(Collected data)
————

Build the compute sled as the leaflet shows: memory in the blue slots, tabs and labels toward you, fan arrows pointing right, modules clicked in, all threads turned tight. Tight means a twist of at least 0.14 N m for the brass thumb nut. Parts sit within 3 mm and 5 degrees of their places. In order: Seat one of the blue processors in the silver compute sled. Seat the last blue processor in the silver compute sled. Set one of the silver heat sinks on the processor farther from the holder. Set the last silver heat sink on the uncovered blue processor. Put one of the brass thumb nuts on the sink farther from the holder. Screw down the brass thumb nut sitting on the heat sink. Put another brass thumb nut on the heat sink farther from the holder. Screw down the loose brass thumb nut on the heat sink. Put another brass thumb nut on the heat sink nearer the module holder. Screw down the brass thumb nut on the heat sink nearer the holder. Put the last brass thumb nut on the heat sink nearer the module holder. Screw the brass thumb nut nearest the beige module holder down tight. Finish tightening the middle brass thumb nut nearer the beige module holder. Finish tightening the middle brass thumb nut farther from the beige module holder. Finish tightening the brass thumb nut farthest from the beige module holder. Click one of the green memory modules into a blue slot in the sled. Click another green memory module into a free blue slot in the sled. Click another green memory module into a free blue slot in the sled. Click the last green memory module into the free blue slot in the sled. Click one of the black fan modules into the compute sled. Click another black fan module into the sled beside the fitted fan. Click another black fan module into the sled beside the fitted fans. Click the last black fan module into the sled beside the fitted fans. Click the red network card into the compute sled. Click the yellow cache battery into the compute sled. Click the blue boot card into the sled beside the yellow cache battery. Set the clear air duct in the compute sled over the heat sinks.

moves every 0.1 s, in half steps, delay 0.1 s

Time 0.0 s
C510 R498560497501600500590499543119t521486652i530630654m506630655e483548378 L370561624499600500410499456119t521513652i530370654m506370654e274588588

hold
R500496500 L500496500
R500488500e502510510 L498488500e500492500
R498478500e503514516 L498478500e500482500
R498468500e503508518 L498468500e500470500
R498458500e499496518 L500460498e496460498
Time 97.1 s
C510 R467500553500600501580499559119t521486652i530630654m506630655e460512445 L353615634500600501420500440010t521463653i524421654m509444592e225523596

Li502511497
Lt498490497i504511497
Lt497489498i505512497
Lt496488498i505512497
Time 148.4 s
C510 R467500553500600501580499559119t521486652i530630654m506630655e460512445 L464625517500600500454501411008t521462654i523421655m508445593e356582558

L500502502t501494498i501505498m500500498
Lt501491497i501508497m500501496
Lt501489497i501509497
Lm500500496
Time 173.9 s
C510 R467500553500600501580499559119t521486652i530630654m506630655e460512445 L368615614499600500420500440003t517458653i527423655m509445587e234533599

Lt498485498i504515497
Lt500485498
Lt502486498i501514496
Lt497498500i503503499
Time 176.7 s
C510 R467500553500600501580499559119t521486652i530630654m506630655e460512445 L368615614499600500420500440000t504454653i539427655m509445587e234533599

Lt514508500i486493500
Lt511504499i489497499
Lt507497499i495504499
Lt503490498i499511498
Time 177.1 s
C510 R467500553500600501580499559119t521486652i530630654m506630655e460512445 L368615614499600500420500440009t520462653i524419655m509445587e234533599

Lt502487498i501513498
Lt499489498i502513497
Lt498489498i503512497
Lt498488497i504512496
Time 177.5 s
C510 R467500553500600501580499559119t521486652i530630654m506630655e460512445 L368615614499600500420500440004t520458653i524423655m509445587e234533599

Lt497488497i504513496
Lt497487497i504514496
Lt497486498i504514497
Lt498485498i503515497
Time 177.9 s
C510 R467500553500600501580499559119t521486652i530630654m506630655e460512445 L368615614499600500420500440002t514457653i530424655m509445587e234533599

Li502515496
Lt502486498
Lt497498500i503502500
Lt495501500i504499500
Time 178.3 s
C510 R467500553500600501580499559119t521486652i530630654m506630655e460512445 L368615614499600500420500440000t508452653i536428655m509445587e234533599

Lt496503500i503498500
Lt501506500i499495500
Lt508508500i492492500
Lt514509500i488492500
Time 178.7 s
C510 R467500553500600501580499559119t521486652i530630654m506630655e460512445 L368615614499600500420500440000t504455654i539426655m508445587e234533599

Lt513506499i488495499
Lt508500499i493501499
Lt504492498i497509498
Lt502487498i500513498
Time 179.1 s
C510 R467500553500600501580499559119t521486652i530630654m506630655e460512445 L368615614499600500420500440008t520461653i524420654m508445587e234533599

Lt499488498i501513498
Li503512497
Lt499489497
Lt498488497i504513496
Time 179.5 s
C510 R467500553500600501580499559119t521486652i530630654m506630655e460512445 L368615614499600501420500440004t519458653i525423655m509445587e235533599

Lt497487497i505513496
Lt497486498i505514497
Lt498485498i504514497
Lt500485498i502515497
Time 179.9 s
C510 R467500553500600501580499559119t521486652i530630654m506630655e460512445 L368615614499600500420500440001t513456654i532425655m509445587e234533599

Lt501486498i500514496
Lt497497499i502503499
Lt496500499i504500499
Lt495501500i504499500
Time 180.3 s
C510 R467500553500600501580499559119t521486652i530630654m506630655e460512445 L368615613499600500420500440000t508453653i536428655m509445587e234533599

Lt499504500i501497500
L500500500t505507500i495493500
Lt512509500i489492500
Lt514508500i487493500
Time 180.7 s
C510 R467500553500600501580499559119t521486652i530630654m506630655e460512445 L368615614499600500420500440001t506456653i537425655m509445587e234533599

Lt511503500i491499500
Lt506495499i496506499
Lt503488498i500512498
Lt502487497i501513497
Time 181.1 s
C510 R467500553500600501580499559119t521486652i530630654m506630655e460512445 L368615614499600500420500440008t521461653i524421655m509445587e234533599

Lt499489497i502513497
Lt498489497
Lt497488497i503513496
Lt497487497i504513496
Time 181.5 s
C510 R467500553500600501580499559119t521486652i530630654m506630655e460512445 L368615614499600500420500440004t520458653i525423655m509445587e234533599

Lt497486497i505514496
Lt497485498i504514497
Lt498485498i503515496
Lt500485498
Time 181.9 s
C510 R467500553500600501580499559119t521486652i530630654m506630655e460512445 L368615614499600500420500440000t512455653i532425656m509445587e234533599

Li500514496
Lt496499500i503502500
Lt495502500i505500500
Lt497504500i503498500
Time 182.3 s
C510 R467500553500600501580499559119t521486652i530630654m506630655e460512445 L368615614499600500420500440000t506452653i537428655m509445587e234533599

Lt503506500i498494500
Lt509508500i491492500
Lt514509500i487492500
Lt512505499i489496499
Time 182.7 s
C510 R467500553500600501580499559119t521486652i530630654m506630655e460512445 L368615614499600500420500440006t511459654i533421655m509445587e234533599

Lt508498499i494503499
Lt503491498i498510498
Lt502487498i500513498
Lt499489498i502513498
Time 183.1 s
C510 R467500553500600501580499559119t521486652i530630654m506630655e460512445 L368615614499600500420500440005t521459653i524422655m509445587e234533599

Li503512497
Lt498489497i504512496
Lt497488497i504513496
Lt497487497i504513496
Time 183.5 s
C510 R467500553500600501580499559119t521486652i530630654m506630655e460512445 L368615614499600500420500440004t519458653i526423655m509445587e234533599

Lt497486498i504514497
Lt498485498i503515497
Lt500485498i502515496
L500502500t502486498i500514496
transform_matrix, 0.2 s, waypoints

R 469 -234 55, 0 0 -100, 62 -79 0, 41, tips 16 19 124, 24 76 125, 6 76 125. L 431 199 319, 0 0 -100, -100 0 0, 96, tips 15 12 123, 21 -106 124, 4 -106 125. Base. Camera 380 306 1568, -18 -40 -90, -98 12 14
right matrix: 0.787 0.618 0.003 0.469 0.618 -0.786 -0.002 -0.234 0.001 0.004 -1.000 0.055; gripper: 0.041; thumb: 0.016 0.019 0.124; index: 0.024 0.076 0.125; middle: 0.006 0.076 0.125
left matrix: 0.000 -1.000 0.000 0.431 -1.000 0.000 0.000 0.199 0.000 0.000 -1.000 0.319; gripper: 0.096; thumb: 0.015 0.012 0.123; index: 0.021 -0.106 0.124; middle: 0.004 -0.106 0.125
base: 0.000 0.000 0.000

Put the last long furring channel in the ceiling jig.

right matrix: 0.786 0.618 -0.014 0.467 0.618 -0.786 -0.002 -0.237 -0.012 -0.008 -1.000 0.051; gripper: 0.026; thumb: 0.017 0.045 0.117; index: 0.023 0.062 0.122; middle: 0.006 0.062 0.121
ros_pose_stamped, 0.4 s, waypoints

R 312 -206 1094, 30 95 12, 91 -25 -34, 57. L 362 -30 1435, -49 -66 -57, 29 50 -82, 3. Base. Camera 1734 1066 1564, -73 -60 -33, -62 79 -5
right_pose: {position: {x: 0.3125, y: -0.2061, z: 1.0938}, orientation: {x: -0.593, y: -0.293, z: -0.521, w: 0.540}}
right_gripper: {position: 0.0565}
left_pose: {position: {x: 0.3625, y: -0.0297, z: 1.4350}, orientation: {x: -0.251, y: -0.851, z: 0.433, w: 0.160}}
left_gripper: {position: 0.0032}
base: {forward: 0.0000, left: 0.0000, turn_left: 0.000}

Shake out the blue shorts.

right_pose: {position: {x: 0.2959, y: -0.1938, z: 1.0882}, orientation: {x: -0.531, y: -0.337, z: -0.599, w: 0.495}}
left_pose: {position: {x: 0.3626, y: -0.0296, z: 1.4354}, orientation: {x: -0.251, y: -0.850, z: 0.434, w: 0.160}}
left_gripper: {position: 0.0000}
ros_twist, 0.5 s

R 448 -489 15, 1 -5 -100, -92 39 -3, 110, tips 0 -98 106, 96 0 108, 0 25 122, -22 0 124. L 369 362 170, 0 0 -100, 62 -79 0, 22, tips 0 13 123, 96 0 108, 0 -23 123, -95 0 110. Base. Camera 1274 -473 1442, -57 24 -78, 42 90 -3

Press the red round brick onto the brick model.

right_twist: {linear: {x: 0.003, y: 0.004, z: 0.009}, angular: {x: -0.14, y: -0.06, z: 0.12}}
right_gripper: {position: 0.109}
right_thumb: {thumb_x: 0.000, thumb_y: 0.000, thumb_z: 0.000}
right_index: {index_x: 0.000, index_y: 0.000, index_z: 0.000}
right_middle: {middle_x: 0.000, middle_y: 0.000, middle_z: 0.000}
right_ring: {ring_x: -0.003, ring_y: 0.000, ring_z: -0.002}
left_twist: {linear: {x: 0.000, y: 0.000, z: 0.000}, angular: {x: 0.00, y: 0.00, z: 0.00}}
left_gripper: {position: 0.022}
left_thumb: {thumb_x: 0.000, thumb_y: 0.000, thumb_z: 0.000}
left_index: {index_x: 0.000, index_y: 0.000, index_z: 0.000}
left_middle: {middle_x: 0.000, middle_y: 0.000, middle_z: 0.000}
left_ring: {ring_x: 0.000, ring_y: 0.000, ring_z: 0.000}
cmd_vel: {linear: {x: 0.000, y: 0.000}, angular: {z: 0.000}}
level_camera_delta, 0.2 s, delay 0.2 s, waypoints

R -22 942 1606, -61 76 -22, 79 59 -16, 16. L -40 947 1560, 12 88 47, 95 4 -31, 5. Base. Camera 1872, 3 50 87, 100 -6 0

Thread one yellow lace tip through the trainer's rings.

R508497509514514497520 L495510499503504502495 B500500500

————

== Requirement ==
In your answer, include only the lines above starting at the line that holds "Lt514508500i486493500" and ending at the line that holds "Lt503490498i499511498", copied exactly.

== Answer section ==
Lt514508500i486493500
Lt511504499i489497499
Lt507497499i495504499
Lt503490498i499511498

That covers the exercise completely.